What is the proof for the dimensions of null and range in linear algebra?

[evilpostingmong]

Homework Statement

Prove that
dim null T∗ = dim null T + dimW − dimV
and
dim range T∗ = dim range T
for every T ∈ L(V,W).

Homework Equations

The Attempt at a Solution

I have my solution written down, but just to make sure...
I think that nullT*=0 since W is a subspace of V and mapping from W to V
with T* yields the same result as mapping from W to W since W is in V, so it would only
make sense that T(wi) is in V and no vector (besides 0) is in nullT*. Just want
to make sure my reasoning here is right. This isn't my solution, btw, but a crucial finding.

 

[Dick]

That's awful, really awful. Suppose T:R^3->R^3 and T is the zero transformation. I.e. T(x)=(0,0,0). T* is also the zero transformation. null(T*)=R^3. I.e. dim(null(T*))=3. Your 'crucial finding' doesn't make any sense AT ALL. At all, at all.

 

[evilpostingmong]

That's awful, really awful. Suppose T:R^3->R^3 and T is the zero transformation. I.e. T(x)=(0,0,0). T* is also the zero transformation. null(T*)=R^3. I.e. dim(null(T*))=3. Your 'crucial finding' doesn't make any sense AT ALL. At all, at all.

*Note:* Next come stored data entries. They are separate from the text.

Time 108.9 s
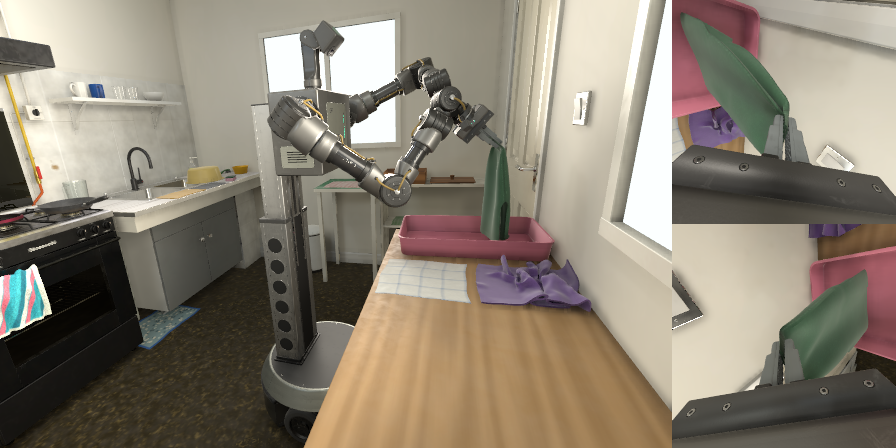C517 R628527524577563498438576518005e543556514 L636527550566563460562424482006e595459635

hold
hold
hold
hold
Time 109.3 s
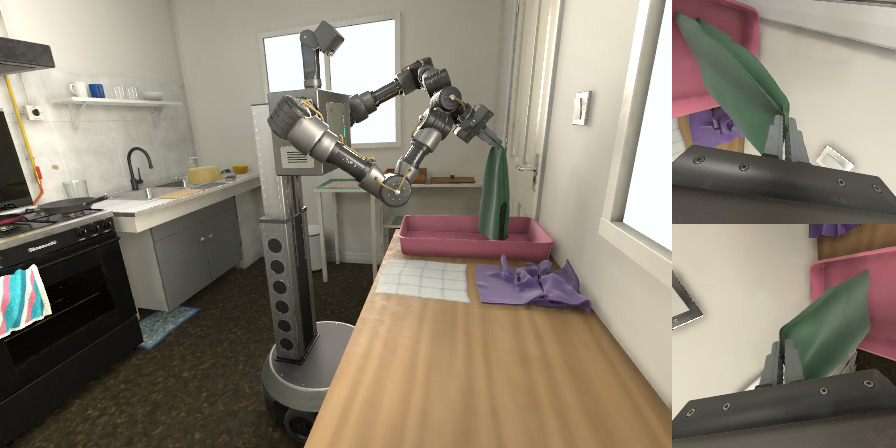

I see that. But does it make sense for nullT*=0 if T and T* are not 0 transfomations? So let's say that T(1 2 3)=(3 6 0) going from R^3-->R^2. Null T is 1 dimensional.
so 1+2-3=0=dim nullT*. I feel dumb not considering the 0 transformation. My proof needs a major overhaul.

 

[Dick]

How is T(1 2 3)=(3 6 0) supposed to describe a map from R^3->R^2?? Why don't you warm up by telling me why the statements are true in the case where V=W?

 

[HallsofIvy]

To expand on Dick's statement: Saying "T(1 2 3)= (3 6 0)" tells what T does to one vector. It does not define a linear transformation. Further, (3 6 0) is in R³, not R² so any linear transformation (or non-linear function) that mapped (1, 2, 3) to (3 6 0) would be "R³->R³". A function defined by T(x y z)= (3x 2y) would be a linear transformation from R³ to R².

 

[evilpostingmong]

To expand on Dick's statement: Saying "T(1 2 3)= (3 6 0)" tells what T does to one vector. It does not define a linear transformation. Further, (3 6 0) is in R³, not R² so any linear transformation (or non-linear function) that mapped (1, 2, 3) to (3 6 0) would be "R³->R³". A function defined by T(x y z)= (3x 2y) would be a linear transformation from R³ to R².

PREPARE FOR A WALL OF TEXT, BUT CORRECTING ME WOULD HELP TREMENDOUSLY
AND COULD IMPACT ANY FUTURE PROOFS THAT I DO!
Oh crap, that's what it is? I always thought that all members in a kernel would
be mapped to 0 in the dimensions that don't contain them as non zero. So I always
thought that (x y 0) is the same as (x y). No wonder this proof was off.
Here's what confused me. I'll quote someone here, I don't want him to feel bad about
this, because I was the one who took him out of context...

"That's fine as far as it goes. Sure null(T) is U^perp as you've defined it. But Halls also said you should prove the span of U and U^perp is V. You didn't do that. Do you see why that's necessary?"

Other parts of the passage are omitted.